I don’t say all of this as an expert. I say all of this as person who is tired of living in fear and thankful that I have found resources that have brought me back down to earth. It is highly unlikely that I haven’t already been exposed to COVID-19, and it is highly unlikely that I would have a severe reaction to it because I support my immune system.
In the early months of the pandemic, I was a stress-ridden mess. My PTSD was very triggered. I barely left my apartment. Whenever I’d go out for a walk, I’d have a hard time remaining upright and felt my body try to take me down right in the middle of the street. My allergy symptoms were consistent, and I constantly worried that they were COVID symptoms.
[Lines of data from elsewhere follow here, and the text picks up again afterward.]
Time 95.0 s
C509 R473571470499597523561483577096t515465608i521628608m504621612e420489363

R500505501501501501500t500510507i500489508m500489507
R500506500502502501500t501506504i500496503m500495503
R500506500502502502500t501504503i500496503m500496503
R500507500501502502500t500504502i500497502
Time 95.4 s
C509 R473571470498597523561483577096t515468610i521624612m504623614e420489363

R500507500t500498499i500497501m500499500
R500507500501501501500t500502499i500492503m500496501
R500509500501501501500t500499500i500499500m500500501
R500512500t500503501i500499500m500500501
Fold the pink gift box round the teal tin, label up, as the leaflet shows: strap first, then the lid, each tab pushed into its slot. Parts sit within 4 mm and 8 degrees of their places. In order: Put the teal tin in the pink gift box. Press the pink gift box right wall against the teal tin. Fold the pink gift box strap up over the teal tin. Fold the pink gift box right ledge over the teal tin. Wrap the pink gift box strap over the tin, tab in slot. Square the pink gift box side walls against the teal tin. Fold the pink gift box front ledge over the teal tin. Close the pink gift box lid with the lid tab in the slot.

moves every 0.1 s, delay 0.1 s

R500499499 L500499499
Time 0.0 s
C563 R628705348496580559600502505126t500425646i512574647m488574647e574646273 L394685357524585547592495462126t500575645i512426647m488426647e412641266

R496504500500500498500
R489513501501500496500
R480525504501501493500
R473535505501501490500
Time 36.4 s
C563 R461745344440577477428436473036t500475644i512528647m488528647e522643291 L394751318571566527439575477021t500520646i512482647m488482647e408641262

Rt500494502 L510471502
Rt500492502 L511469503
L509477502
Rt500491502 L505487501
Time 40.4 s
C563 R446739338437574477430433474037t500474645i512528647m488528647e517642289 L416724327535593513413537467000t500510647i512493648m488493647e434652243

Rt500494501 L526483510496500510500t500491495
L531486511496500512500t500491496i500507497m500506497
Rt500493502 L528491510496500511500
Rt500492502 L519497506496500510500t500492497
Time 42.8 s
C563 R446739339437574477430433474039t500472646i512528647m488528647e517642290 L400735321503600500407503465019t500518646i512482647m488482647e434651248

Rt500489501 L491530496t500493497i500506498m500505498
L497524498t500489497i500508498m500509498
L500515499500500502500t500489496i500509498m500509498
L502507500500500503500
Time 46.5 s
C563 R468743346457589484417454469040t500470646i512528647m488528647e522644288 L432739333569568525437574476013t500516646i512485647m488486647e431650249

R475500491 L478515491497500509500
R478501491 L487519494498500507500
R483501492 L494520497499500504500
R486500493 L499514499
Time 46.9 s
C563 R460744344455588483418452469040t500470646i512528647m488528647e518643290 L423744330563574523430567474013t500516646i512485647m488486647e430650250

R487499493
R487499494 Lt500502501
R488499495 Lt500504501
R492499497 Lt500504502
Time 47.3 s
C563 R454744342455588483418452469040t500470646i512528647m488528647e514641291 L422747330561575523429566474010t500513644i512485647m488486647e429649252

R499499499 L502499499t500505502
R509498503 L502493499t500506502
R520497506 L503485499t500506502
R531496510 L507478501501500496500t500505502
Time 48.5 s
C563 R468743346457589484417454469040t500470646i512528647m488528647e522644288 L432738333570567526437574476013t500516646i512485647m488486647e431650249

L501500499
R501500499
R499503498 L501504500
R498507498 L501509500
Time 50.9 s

Whenever I went out for a bike ride, I would wipe down my entire bike with Clorox wipes because I was afraid that coronaviruses were raining down on it. I saw someone else had recommended doing that, so I did it too.
If we simply arm ourselves with good information about how our immune systems and viruses work in the real world, we can lower our stress levels, stop living in fear, and get back to living knowing that we will most likely be ok.